Convém lembrar que o termo interação, em alguns momentos, acaba extrapolando a conceituação de concepção de linguagem, para ser empregado com a intenção de descrever o processo de comunhão homem-natureza, donde os elementos humanos e naturais se mesclam e se absorvem, no sentido de produzir novos efeitos de sentido a partir das qualificações que se emprestam mutuamente, resultando num efeito artístico de criação do belo através da palavra.

Diante do exposto, afigura-se com bastante clareza a opção que neste estudo se faz pelo enfoque contemplado pela terceira concepção de linguagem – linguagem como

processo de interação. Em primeiro lugar, esta opção, além de ser coerente com o objeto

deste estudo, encontra também sua justificativa nas noções acerca da teoria da linguagem literária – estilística léxico-semântica - uma vez que a visão panorâmica compõe-se de obras literárias, donde se pretende extrair e analisar, à luz dessas teorias, imagens verbais representativas de um universo sociocultural, ideológico, produzidas pela veia regional do autor sul mato-grossense Hélio Serejo.

Por outro lado, a necessária delimitação do corpus, objeto da análise, requer um exame à luz da teoria retórico-argumentativa.

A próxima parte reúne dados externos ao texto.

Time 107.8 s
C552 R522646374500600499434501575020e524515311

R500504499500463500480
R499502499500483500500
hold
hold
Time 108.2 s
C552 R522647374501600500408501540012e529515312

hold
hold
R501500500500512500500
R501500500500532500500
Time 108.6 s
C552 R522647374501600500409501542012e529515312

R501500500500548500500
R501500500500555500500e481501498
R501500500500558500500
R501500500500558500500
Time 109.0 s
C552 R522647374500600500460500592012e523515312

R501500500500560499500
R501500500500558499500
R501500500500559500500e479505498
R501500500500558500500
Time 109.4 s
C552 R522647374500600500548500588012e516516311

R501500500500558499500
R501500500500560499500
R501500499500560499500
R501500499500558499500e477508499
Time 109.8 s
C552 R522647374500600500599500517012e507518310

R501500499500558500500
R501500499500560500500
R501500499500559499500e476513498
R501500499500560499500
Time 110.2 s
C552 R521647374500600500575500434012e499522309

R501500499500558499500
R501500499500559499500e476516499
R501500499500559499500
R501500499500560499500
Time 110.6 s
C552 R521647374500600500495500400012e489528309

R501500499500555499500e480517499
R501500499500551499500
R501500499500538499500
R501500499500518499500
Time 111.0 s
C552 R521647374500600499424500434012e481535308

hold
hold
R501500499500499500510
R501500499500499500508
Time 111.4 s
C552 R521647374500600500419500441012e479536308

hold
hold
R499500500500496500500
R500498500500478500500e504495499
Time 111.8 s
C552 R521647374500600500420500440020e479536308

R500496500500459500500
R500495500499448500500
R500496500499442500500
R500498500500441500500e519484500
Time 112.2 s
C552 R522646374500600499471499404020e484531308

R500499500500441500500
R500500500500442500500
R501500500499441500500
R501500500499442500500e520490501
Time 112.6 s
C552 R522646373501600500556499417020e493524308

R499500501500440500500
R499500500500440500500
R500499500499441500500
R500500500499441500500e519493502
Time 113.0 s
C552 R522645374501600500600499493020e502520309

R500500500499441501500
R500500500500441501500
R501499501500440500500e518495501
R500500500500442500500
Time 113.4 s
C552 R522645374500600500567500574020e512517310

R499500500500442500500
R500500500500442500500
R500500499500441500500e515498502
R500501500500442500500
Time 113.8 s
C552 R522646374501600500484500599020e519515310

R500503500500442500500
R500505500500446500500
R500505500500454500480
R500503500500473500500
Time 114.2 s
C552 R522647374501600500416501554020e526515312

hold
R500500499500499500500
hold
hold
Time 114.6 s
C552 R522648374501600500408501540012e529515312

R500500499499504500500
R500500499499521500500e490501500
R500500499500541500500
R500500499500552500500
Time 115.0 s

Para tanto, se faz mister trazer conceitos, alguns dados e elementos estruturais desta teorização de maneira a estabelecer uma íntima sintonia entre o processo interacional da linguagem e a técnica retórico-argumentativa. Já foi dito que aquela concepção de linguagem preza, sobremaneira, pela aproximação do homem com o seu semelhante, ou seja, pelo encontro do ego com o alter. Mas esse encontro não é mecânico, gratuito. Ao contrário, está carregado de intenção. Enseja

compartilhar e, nesse sentido, procura a adesão, o convencimento, a persuasão. Neste momento entram em cena os recursos retórico-argumentativos compatíveis ao processo.